Muette La Girafe ? Non, Elle «Bourdonne» La Nuit

06/04/2016 20:45 par toujourszen

  • Muette La Girafe ? Non, Elle «Bourdonne» La Nuit

    Muette La Girafe ? Non, Elle «Bourdonne» La Nuit

    06/04/2016 20:45 par toujourszen

Photo Nicilas Armer, Archives AFP

Agence France-Presse

Vienne

Généralement considérée comme muette, la girafe émet en réalité un bruit, exclusivement nocturne, que des chercheurs ont qualifié de «bourdonnement», selon une étude dirigée par l'Université de Vienne.

 

Source :  Zoo de Schönbrunn - VIENNE - MAINT

Connu jusqu'à présent uniquement pour quelques raclements de gorge, le ruminant au cou démesuré et aux cordes vocales atrophiées est capable de produire un «bourdonnement» offrant une «riche structure harmonique», selon cette étude internationale publiée par la revue BioMedCentral.

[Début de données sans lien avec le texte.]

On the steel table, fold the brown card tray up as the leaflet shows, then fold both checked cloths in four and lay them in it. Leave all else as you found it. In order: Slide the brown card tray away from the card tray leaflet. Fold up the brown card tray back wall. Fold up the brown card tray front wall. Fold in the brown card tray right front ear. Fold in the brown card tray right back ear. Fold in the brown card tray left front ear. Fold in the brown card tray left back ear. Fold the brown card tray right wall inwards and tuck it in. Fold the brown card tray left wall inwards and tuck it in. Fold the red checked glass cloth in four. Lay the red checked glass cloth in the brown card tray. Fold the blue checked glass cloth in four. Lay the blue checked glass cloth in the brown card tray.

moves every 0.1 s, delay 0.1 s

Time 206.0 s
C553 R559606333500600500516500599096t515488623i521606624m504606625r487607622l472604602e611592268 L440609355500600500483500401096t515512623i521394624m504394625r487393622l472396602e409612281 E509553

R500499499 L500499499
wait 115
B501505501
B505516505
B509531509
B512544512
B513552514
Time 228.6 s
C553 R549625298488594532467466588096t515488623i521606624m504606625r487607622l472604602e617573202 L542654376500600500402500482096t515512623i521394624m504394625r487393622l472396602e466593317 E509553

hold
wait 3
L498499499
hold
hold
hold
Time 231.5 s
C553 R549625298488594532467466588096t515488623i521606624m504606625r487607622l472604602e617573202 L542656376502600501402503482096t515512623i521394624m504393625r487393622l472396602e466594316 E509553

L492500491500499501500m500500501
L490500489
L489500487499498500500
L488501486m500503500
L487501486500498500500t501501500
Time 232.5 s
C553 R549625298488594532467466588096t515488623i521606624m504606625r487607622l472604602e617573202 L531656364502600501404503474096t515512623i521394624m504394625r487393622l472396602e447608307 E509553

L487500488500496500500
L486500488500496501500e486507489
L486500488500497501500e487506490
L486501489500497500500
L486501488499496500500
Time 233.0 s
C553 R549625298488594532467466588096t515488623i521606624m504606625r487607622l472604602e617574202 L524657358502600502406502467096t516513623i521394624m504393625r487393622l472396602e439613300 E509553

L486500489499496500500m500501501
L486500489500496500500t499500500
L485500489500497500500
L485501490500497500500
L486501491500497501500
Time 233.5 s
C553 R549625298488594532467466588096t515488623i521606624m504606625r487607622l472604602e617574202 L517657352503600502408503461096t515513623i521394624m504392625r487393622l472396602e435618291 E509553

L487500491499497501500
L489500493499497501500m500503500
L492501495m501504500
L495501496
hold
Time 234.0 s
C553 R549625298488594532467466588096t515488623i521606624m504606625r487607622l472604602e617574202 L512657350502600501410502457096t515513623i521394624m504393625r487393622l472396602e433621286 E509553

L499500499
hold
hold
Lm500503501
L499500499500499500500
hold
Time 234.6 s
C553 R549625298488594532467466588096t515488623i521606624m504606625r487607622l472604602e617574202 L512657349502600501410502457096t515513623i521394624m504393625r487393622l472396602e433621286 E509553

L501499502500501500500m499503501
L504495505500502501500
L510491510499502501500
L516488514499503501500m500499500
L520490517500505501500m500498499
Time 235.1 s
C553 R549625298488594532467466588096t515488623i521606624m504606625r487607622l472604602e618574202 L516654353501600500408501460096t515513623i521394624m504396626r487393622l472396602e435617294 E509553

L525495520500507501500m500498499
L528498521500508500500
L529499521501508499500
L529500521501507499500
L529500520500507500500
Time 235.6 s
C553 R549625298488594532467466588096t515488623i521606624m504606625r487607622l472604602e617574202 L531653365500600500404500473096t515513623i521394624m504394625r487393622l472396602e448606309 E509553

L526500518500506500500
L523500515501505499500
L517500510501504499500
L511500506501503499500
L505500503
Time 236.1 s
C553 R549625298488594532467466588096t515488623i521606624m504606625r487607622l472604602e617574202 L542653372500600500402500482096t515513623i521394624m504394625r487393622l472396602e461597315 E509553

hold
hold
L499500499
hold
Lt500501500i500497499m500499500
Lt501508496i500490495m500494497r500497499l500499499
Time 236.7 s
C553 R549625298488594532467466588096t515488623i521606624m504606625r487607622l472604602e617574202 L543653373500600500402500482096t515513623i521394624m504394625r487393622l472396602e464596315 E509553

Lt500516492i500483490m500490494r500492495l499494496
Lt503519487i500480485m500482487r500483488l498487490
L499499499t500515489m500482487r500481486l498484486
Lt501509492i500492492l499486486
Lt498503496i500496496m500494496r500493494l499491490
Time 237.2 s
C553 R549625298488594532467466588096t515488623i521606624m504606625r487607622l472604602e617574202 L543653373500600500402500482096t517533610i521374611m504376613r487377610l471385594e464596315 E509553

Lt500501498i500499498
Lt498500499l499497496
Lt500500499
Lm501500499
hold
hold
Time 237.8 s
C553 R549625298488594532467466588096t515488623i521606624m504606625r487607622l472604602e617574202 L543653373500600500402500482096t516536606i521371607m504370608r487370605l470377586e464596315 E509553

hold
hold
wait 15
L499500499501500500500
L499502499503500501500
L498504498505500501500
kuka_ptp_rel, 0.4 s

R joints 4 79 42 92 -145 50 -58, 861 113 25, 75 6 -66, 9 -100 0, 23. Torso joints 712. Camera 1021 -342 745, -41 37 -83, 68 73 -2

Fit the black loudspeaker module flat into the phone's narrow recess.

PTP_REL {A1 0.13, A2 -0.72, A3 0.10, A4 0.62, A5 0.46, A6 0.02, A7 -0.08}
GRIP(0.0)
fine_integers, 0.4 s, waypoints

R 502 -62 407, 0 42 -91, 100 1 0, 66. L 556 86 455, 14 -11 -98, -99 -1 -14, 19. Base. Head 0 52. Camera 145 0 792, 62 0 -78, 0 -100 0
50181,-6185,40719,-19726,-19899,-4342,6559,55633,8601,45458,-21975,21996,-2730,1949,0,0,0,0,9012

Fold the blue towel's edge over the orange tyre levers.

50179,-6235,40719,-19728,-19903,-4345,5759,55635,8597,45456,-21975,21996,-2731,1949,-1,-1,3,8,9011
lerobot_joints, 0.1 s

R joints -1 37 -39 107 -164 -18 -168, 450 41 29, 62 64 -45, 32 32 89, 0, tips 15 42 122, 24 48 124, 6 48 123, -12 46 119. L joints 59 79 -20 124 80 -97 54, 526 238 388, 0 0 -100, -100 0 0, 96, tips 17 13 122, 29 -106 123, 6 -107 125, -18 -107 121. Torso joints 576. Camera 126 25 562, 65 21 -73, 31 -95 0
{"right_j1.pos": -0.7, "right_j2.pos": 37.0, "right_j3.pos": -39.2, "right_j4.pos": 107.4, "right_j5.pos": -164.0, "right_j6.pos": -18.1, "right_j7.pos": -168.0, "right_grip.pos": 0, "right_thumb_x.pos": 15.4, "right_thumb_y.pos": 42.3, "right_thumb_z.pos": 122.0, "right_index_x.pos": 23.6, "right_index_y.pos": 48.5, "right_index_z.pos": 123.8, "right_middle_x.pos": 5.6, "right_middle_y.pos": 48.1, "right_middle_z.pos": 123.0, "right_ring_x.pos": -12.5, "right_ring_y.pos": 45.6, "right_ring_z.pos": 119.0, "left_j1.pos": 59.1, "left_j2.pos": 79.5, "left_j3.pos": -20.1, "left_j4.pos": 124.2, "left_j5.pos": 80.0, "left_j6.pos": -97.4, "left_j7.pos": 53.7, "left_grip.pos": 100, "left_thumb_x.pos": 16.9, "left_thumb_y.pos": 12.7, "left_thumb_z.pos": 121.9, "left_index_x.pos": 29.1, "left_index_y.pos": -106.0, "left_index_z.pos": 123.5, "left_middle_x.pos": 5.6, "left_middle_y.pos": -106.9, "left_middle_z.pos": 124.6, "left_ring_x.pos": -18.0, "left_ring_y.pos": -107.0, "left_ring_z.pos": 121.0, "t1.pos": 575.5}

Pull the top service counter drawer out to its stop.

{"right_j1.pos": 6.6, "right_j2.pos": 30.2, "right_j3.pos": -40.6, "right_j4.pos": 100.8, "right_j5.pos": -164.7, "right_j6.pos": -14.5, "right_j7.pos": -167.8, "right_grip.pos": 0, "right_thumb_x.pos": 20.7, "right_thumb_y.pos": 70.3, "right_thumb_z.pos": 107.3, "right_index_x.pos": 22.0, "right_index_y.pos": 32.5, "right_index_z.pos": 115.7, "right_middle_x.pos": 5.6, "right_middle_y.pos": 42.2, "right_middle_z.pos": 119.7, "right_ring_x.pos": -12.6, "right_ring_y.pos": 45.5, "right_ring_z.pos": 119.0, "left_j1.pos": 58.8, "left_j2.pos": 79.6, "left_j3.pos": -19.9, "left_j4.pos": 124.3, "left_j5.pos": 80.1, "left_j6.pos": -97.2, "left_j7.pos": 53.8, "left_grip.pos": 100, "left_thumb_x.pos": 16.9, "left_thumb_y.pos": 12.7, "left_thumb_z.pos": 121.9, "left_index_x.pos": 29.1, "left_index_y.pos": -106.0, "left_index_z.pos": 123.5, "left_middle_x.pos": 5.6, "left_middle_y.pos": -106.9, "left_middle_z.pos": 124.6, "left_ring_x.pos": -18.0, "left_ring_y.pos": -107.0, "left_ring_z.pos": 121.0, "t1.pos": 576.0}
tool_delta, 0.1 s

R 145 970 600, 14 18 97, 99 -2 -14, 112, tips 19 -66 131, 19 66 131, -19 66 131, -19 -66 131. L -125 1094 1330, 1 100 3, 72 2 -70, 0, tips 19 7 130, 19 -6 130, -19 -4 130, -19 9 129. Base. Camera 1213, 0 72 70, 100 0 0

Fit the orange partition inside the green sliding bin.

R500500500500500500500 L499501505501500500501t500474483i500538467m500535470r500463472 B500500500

Pour parvenir à cette découverte, une équipe de chercheurs dirigée par la Viennoise Angela Stöger a réalisé pas moins de 947 heures d'enregistrements de girafes dans trois zoos européens, à Vienne, Berlin et Copenhague.

Parmi des centaines d'heures de silence absolu, quelques séquences ont révélé, dans les trois lieux, ce bourdonnement des girafes, toujours de nuit.

Les chercheurs émettent l'hypothèse que ce bruit, réalisé quand les girafes sont isolées les unes des autres, leur sert à rester en contact avec leurs semblables quand ils ne sont plus à portée de vue. Aucun personnel de zoo n'avait signalé un tel bourdonnement jusqu'à présent.

«L'exploration de la communication vocale de girafes s'est révélée gourmande en temps, fastidieuse et très exigeante», ont reconnu les auteurs de l'étude.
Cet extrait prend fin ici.